The OECD Principles for Good International Engagement in Fragile States assert that state-building must be the central objective. If not, engagement risks hindering the transition from fragility. However, it has also been argued that state-building cannot be pursued at the expense of humanitarian principles, particularly in contexts where the government does not have the capacity to take on responsibility for service delivery. European Report on Development, Overcoming Fragility in Africa, Robert Schuman Centre for Advanced Studies, European University Institute, 2009, p. 97.  A number of reviews and analyses throughout the CPA period highlight the degree to which these different principles may be in conflict, and call for a better understanding of the tradeoffs involved, including between directly delivering services and developing capacity, and between delivering a rapid peace dividend and state-building. Anita Haslie and Axel Borchgrevink, International Engagement in Sudan after the CPA: Report on the Piloting of OECD/DAC’s ‘Principles for Good International Engagement in Fragile States’ for the Case of Sudan, Norwegian Institute of International Affairs, 2007. See also Aiding the Peace, p. 96.

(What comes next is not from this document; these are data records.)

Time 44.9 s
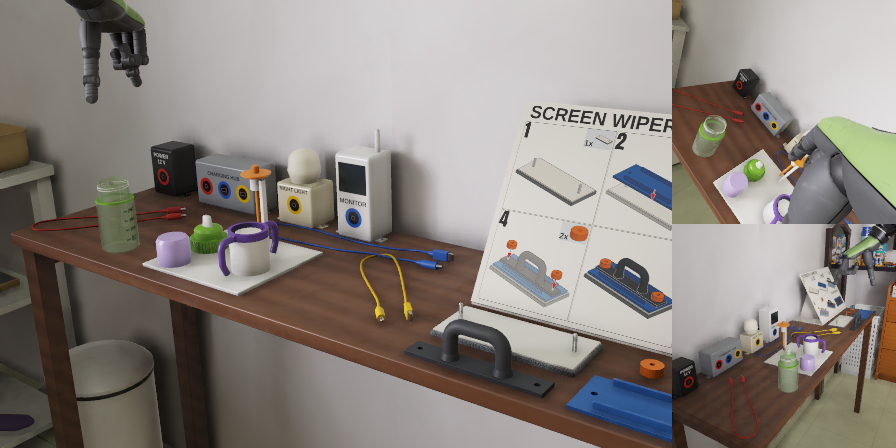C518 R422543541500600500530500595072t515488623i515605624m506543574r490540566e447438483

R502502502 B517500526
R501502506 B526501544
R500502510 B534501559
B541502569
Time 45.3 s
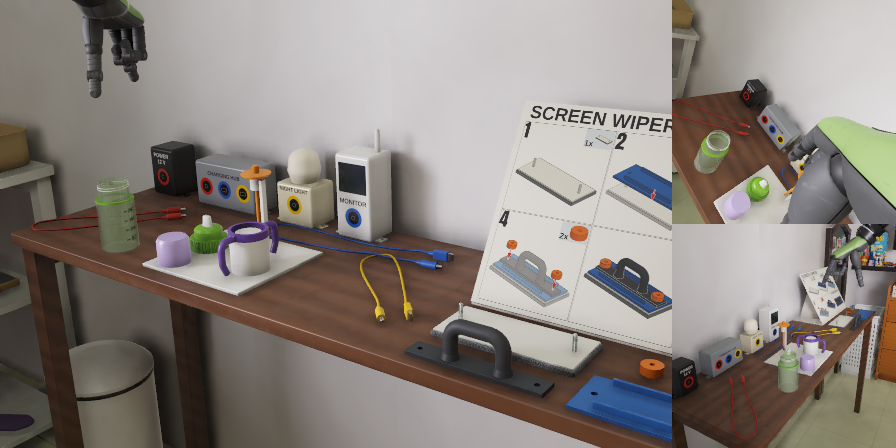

These analyses suggest that the absence of a peace dividend risked undermining faith in the CPA process, creating new conflict risks. However, rapidly delivered benefits that cannot be sustained, or that collapse once a project ends, can have even worse negative impacts, eroding the credibility of an already fragile government and undermining the already weak relationship between the state and society. The SSRF lessons learned review argued that a rapid peace dividend is not the same as an effective one, and called for a reconceptualisation of what ‘peace dividends’ mean in a context such as South Sudan: delivering benefits that are tangible and sustainable, strengthening state systems, enhancing state presence and visibility, moving in tandem with the government’s leadership capacity and understanding that this process will take time, and managing expectations accordingly. South Sudan Recovery Fund – Lessons Learned Report, p. 6.

The first years of the post-independence period have seen international partners once again reverting to predominantly humanitarian modes of operation in South Sudan. Stakeholders interviewed as part of the recent SSRF lessons learned exercise, however, identified the importance of continuing stabilisation and recovery activities, despite the current fiscal crisis and unresolved CPA issues between Sudan and South Sudan. In a context of declining global aid allocations, the trade-offs now are harder than ever. There are clear risks of backsliding on state-building and peace-building in South Sudan, and of losing the investment and progress made during the CPA period in extending state authority, promoting stability and reducing conflict. This is not the time to backtrack on peace-building and state-building efforts in South Sudan, but rather precisely the time to reassert them.

Despite some positive results of programmes such as CSAC and the SSRF Round 3, the broader peace-building and state-building context in South Sudan remains deeply problematic. Worrying trends have been reported since independence in the conduct of the security forces, protection of human rights and corruption. The extension of state authority must be accompanied by clear measures to ensure state accountability, responsiveness and inclusivity, areas that have received less donor attention in South Sudan, and where there have been fewer positive results. If the political commitment to reverse these trends does not materialise, the prospects for the transition in South Sudan are troubling indeed.

George Conway is Strategic Advisor with the UN Development Programme (UNDP)’s Regional Bureau for Africa. He served as UNDP’s Head of Programmes in Southern Sudan from 2007 to 2011, and as UNDP’s Country Director for the first year following South Sudan’s independence.